Crisi ambientale nell’industria dello svapo nel Regno Unito: una bomba a orologeria

Crisi ambientale nell’industria dello svapo nel Regno Unito: una bomba a orologeria

Nel Regno Unito, una situazione allarmante riguardante il riciclo dei prodotti da svapo è evidenziata da Material Focus, organizzazione no-profit, rivelando la mancanza di iniziativa da parte di produttori e rivenditori nella gestione dei rifiuti elettronici di questi prodotti. Secondo questo studio, la stragrande maggioranza, ovvero il 90% degli operatori del settore, non adempie ai propri obblighi di riciclaggio, in particolare per le sigarette elettroniche monouso, con un notevole rischio ambientale.

La legislazione britannica in vigore dal 2021 impone alle aziende produttrici di apparecchiature elettriche ed elettroniche di registrarsi presso le autorità competenti, dichiarare le proprie vendite e contribuire finanziariamente al riciclo dei propri prodotti. Tuttavia, Material Focus evidenzia una scarsa applicazione di queste normative, con solo l’11% dei negozi visitati che offrono soluzioni di riciclaggio adeguate ai propri clienti.

L’impatto ambientale di questa negligenza è significativo, dato che il Regno Unito è un mercato significativo per i vaporizzatori monouso, con una vendita annua di 360 milioni di unità. Questa quantità rappresenta un consumo significativo di litio, necessario per la fabbricazione delle batterie di questi dispositivi, equivalente a quello di oltre 6 veicoli elettrici. Il costo associato al riciclaggio di questi prodotti è stimato a 700 milioni di sterline all’anno.

Scott Butler, direttore esecutivo di Material Focus, esprime l'urgenza di istituire un sistema di riciclaggio efficiente e accessibile per questi dispositivi, in previsione dell'imminente divieto dei vaporizzatori nel 2025. Sottolinea le particolari sfide associate al riciclaggio delle sigarette elettroniche, come il riciclaggio manuale è necessario lo smontaggio a causa dei rischi derivanti dalle batterie infiammabili e dal liquido alla nicotina.

Questa rivelazione arriva nonostante il fatto che le aziende coinvolte siano generalmente membri di associazioni professionali riconosciute e che dichiarino i loro prodotti all'Agenzia di regolamentazione dei medicinali e dei prodotti sanitari (MHRA).
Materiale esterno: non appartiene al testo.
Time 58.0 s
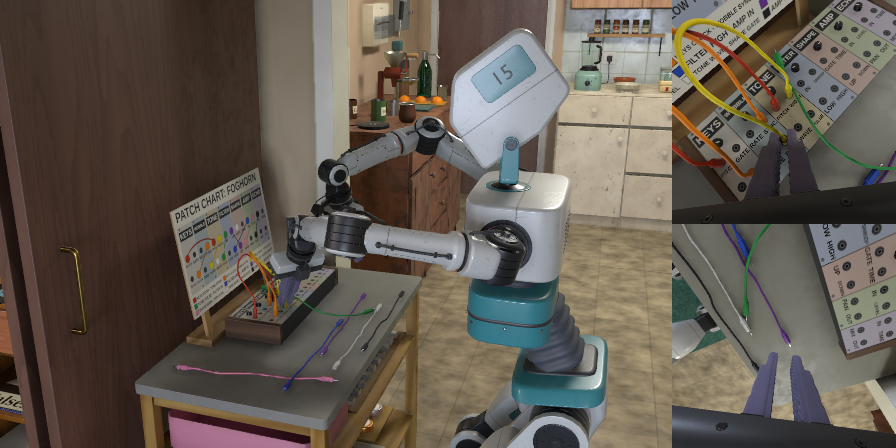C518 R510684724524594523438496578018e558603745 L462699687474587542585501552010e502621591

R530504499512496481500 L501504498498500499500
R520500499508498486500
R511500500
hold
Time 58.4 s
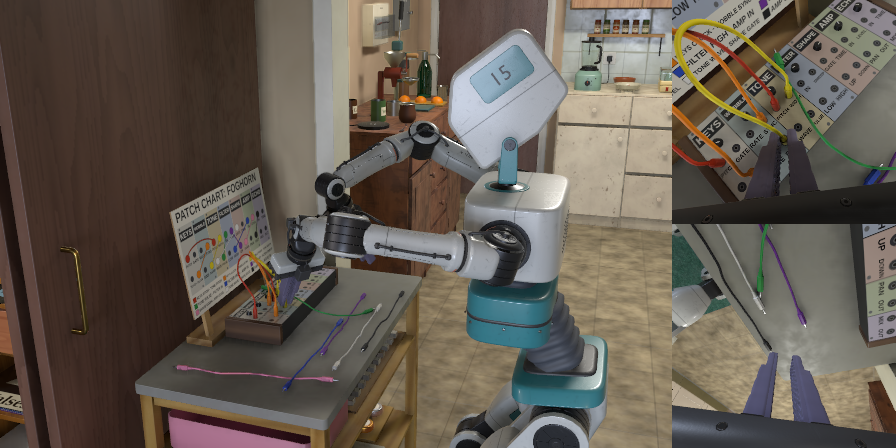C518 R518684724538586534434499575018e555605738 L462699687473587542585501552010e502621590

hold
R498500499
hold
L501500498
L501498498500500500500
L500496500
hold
Apparentemente la pubblicazione da parte di Material Focus di un documento informativo sulle responsabilità ambientali nel settore del vaping non è stata sufficiente a catalizzare il cambiamento atteso, nonostante un aumento significativo delle vendite e dei profitti del settore.

Com Inside Bottom
Com Inside Bottom
Com Inside Bottom
Com Inside Bottom

Circa l'autore

CEO di Vapelier OLF ma anche editore di Vapoteurs.net, è con piacere che lascio la mia penna per condividere con voi le notizie dello svapo.